Model | ImageNet top-1 accuracy* |
---|---|
Japanese Stable CLIP ViT-L/16 | 62.06 |
rinna/japanese-cloob-vit-b-16 | 54.64 |
laion/CLIP-ViT-H-14-frozen-xlm-roberta-large-laion5B-s13B-b90k | 53 |
rinna/japanese-clip-vit-b-16 | 50.69 |
* Computed scores based on https://github.com/rinnakk/japanese-clip.
Training
The model uses a ViT-L/16 Transformer architecture as an image encoder and a 12-layer BERT as a text encoder with the Japanese tokenizer from rinna/japanese-roberta-base.
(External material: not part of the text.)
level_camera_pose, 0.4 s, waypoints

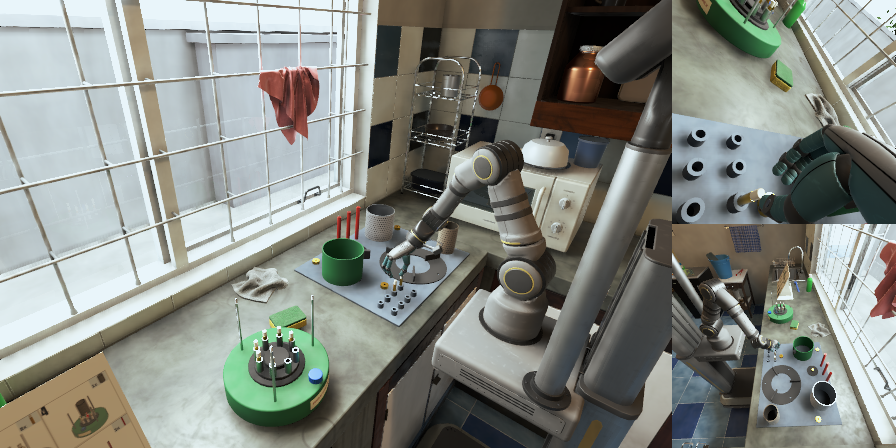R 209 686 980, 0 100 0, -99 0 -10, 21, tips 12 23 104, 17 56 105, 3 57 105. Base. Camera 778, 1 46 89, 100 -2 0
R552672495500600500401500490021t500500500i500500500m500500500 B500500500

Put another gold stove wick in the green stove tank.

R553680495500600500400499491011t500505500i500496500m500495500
During training, the image encoder was initialized from the AugReg vit-large-patch16-224 model and we applied SigLIP (Sigmoid loss for Language-Image Pre-training).
Training Dataset
The training dataset includes the following public datasets:
- CC12M with captions translated into Japanese
- MS-COCO with STAIR Captions
Use and Limitations
Intended Use
This model is intended to be used by the open-source community in vision-language applications.
Limitations and bias
The training dataset may have contained offensive or inappropriate content even though we applied data filters. We recommend users exercise reasonable caution when using these models in production systems. Do not use the model for any applications that may cause harm or distress to individuals or groups.
How to cite
@misc{JapaneseStableCLIP,
url = {[https://huggingface.co/stabilityai/japanese-stable-clip-vit-l-16](https://huggingface.co/stabilityai/japanese-stable-clip-vit-l-16)},
title = {Japanese Stable CLIP ViT-L/16},
author = {Shing, Makoto and Akiba, Takuya}
}